In July 2015, Metallica Minerals was granted Exploration Permits for Minerals (EPMs) 25779, 25806 and 25807, which make up the Esmeralda graphite project. The project, located near Croydon in north Queensland, covers a combined area of more than 500 km² and is held 100% by Metallica’s wholly–owned subsidiary, Touchstone Resources Pty Ltd. In March 2019, Metallica announced it had acquired an additional exploration tenement adjacent to the existing tenements, EPMA 27210.

Metallica has identified significant graphite occurrences within the Esmeralda granites in the project area. These occurrences were first identified in 2006 by Metallica during a drilling program that targeted well–defined airborne and ground–defined intense electromagnetic (EM) anomalies. At the time, the drilling focused on base metal and gold–bearing massive sulphide mineralisation. Instead of sulphides, Metallica identified significant graphite mineralisation. The discovery was unexpected because graphite is rarely associated with igneous rocks, such as granite.

Subsequently, a literature review of graphite occurrences in the Esmeralda granites and Croydon volcanics indicated large suites of potentially graphite–bearing igneous rocks. Metallica has identified targets where magmatic differentiation or structural controls could concentrate graphite into significantly higher percentages.

Previous percussion drilling, including the 2006 Metallica program, recorded significant zones of observable graphite mineralisation (>10% graphite visually) while exploring for metals and other types of mineralisation. Fourteen historic percussion exploration drill holes were identified intersecting significant graphitic granite.

Igneous or hydrothermal–style graphite deposits, such as Esmeralda, are rare. The more common metamorphic–style graphite deposits make up 95% of the world’s known graphite deposits. Unlike the metamorphic–style deposits, hydrothermal–style graphite deposits are typically of high purity graphite in either flake or crystalline form. Examples of this style of mineralisation include the high–grade, narrow–vein Sri Lankan deposits and the Albany graphite deposit in Canada. The carbon source is non–organic and the carbon is thought to be from deep carbon dioxide (CO2) or methane (CH4) gaseous injection into the magma chamber, which later crystallises out as pure or near–pure carbon (graphite) crystals.

Metallica has developed a hydrothermal mineralisation model for the Esmeralda granite based on work completed by the Bureau of Mineral Resources (BMR) in 1988 and the 2013 discovery of the Albany graphite deposit.

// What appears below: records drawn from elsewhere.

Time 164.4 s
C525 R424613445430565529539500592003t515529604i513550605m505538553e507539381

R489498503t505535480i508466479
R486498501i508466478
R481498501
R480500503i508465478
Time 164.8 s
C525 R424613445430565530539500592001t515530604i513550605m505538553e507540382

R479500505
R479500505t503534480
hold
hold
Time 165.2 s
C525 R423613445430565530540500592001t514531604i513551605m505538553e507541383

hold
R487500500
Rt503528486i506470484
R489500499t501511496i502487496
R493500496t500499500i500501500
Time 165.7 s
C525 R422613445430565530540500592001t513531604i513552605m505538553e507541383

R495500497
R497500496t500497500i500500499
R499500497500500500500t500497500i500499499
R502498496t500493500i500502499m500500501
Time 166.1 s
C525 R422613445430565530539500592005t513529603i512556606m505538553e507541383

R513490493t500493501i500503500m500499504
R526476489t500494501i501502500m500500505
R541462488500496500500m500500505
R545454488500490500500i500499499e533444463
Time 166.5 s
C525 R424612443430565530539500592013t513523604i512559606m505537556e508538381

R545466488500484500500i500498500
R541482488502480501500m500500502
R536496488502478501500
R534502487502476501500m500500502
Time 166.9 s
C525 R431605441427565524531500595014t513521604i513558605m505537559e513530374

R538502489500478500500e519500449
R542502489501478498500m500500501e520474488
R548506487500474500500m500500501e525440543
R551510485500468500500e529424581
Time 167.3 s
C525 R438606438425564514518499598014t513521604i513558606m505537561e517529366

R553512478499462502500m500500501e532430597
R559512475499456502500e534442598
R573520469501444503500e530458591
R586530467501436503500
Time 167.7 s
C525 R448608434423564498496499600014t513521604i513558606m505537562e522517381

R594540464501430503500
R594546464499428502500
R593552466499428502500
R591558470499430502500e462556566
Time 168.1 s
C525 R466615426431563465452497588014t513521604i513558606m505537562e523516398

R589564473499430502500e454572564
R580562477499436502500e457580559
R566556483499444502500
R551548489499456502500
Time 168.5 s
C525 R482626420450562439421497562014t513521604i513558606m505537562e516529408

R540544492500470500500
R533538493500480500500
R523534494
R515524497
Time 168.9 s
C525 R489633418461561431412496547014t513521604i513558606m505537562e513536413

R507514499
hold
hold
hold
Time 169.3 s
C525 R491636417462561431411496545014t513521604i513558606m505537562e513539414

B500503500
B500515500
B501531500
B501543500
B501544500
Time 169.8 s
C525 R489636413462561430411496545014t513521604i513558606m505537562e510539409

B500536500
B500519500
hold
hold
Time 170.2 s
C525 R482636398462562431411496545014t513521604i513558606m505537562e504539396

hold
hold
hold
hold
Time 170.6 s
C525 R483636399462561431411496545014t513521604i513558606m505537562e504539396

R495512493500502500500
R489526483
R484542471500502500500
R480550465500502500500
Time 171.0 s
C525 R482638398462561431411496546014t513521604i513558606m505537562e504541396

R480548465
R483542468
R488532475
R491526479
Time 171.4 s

The Company mobilised a drill rig to site in October 2015 to carry out an initial drilling program on the project. The assay results confirmed thick graphite (graphitic carbon – Cg) mineralised intervals in the first two exploration holes.

The core was assayed for graphite content and total carbon. In summary, both drill holes (in a vertical two–hole drilling program) intersected significant broad graphite mineralisation (using a 3% Cg cut–off) with continuous intercepts of:

WD001 – 95m @ 6.5% Cg from 71m

WD002 – 29.1m @ 7.8% Cg from 71.9m

An independent petrology study has also been completed on six representative samples from the mineralised zones. The petrology study identified the same distinctive alteration and mineralisation style present in both holes and which is associated with consistent grades, indicating that the graphite mineralisation may be continuous for 1.2 km or more.

These results add strong support to the Company’s belief that the Warrior deposit, that makes up a part of the Esmeralda graphite project, is very large and would be uniquely amenable to large–scale bulk mining. WD001 ended in significant graphite mineralisation (4.1% Cg), with mineralisation open in all directions.

Metallurgical results, including those from the Mineral Liberation Analysis, show that 97.8% TC purity product can potentially be even further improved by removing impurities via conventional processing methods, including additional purification stages.

The test work followed standard procedures that involved crushing and preparation of representative drill core samples for bench scale floatation testwork. With the addition of standard floatation reagents, a concentrate grade of 91.5% TC (90.6% Cg) was able to be produced at a 91% recovery.

Further purification testwork using an additional single stage caustic bake and wash process, produced an even higher concentrate grade of 97.8% TC.

The Company completed an electromagnetic (EM) geophysics program in October 2016 to identify near surface graphite mineralisation for follow up testing. Data from this program is being analysed to identify walk–up drill targets. These targets are planned to be drilled during 2017.

Metallica remains excited that Esmeralda hosts a very large mineralized system. The project will be developed methodically. However, the Company’s priority focus remains on delivering cash flow from the Urquhart bauxite project.